Chatfield hopes to roll out more Meals on Wheels
CHATFIELD — It’s just after noon, and a knock on Kathryn Wright-Lorch’s Lakewood Senior Housing apartment door means her daily Meals on Wheels delivery has arrived.
Meals on Wheels delivers hot, nutritious meals to homes of residents who are not able to prepare or easily access healthy food.
“The benefit for me is that I can’t cook much,” Wright-Lorch said. “I get roast meat, vegetables and dessert every day. They really spoil me.”
The 68-year-old shut-in used to eat food from cans warmed up in the microwave since she has trouble accessing the oven, cooking often and getting out to get groceries. But her social worker coordinated with Meals on Wheels to deliver meals — which can feature spaghetti, tater tot hotdish, mashed potatoes and gravy, fresh fruit, salad, soup, desserts and more — to Wright-Lorch in her Chatfield apartment.
While she lives in a town of 2,700, she’s one of less than five clients who take advantage of the program; There were only two deliveries Monday. In comparison, St. Charles delivers to 30-40 clients, Rushford has 20-25, and Lanesboro, with a population of 732, serves 15-20.
If Chatfield’s program were to stop, Wright-Lorch said she would be stuck.
“It would be horrible! I’d go so hungry, I’d be skin and bones,” she said. “I really need the meal.”
Semcac senior nutrition program coordinator Carolyn Freese said the meals are meant to support people exactly like Wright-Lorch. But within the last year, Chatfield’s number of clients has dropped more than 75 percent.
“It happened really quickly. They were a pretty solid program, but it’s just been plummeting,” Freese said. “I want to revive it if at all possible, and I think some of it is that people just aren’t aware that the program exists. We basically rely on word-of-mouth.”
According to Freese, the Meals on Wheels program as a whole delivers about 80,000 meals a year to 660 different clients in eight southeastern Minnesota counties. Chatfield averaged about six meals a day in September, with 110 meals delivered that month.
“I wouldn’t be surprised for a town like Chatfield to have 20-25 meals going out, because they’re that large of a community,” she said. “I think some of it is some people don’t understand the program.”

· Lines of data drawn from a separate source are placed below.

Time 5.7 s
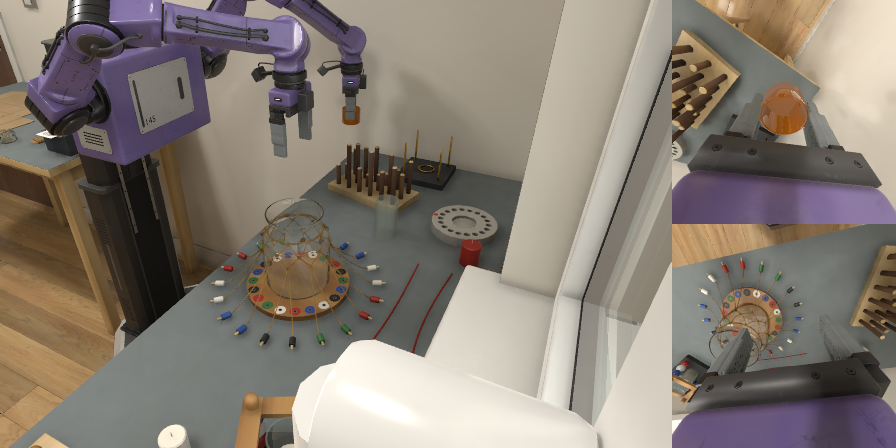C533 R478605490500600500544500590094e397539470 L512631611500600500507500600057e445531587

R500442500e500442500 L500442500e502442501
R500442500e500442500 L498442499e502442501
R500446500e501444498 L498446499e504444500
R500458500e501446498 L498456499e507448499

Meals on Wheels is open to anyone 60 and older who needs a meal delivered to their home. While specific qualifications can vary by location, Chatfield’s services, supported by the Older Americans Act, is not finance-based or only for low-income individuals. Clients have the opportunity to donate for their meals, but no one is denied due to an inability to pay. The meals are delivered Monday through Friday, with extra meals provided for the weekends if requested. Under certain circumstances, the service also provides meals for people with disabilities or recovering from illness and those discharging from a hospital or care center.
Freese said the program can’t be adequately used if people simply don’t know about it.
“I think some of it deals with families being farther away from their loved ones, so they’re not as prone to see what’s going on with Mom and Dad as they used to be able to,” Freese said. “Because they used to live in the community, they knew what services were available, where I don’t think that’s the case anymore. When our people deliver that meal, they make sure that your loved one is safe in their home and they’re getting a hot meal. I think it’s just a really good pairing — it keeps them in their homes, and that’s where they want to be and where they’re most happy.”
While the number of clients in Chatfield is low, Freese said they have enough volunteers to serve many, many more.
“We figure (Meals on Wheels) has more than 1,200 volunteers who help, and they probably donate more than 51,000 hours in a year,” she said. “We have wonderful people willing to deliver the meals in Chatfield, but we can always use more. The more hands, the less the load. If we did not have an army of volunteers, there would be no Meals on Wheels program in any of our counties.”
Volunteers such as Sandy Gathje, who delivered to Wright-Lorch on Monday, are often coordinated through local churches. Gathje said she got involved through her ministry at Calvary Baptist Church, which has been involved in Meals on Wheels for several years. She thinks the program is important for the community and hopes it will continue and grow.
“If we were older and can’t get around, it would be nice to have someone pop in, deliver a meal and see how we’re doing,” Gathje said.